At the mouth of the cave at Borrowdale, May 2020. Photograph: Lewis Eaton.
On a swelteringly hot day in the North Western Fells of The Lake District, the gaping mouth of a cave offered itself as a refuge and swallowed us mercifully into its cool damp interior. Caves are otherworldly places. This particular cave, set into the hillside of Castle Crag, allows you to peer out at the gently swaying trees and glimmering daylight of the outside world from a viewing point void of light and sound. The daytrip itself had been to seek refuge in The Lakes; an attempt at replacing the stagnancy of a locked-down city summer with a more welcome, less claustrophobic, kind of tranquillity.

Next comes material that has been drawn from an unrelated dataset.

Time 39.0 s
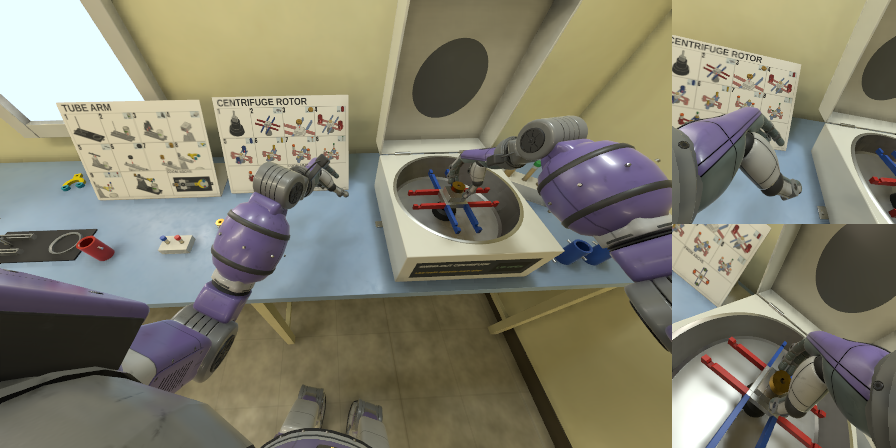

We spent a few minutes scrambling around on the siltstone, marvelling at the height of the cave walls and exchanging the obligatory comments about feeling small in big spaces. On leaving, I noticed a large, flat stone covered in scrawlings. At the centre in neat, deeply-etched letters read ‘Don’t Waste Words, Jump to Conclusions’ with dozens of smaller sections of writing surrounding this. Each gave names and dates, with many faded with age and dissolving back into the stone’s surface. It was from a frantic Googling during the car ride home that I came to find out we had happened across a sort-of pilgrimage place for hikers: the cave in which a man had lived out his summers for over forty consecutive years.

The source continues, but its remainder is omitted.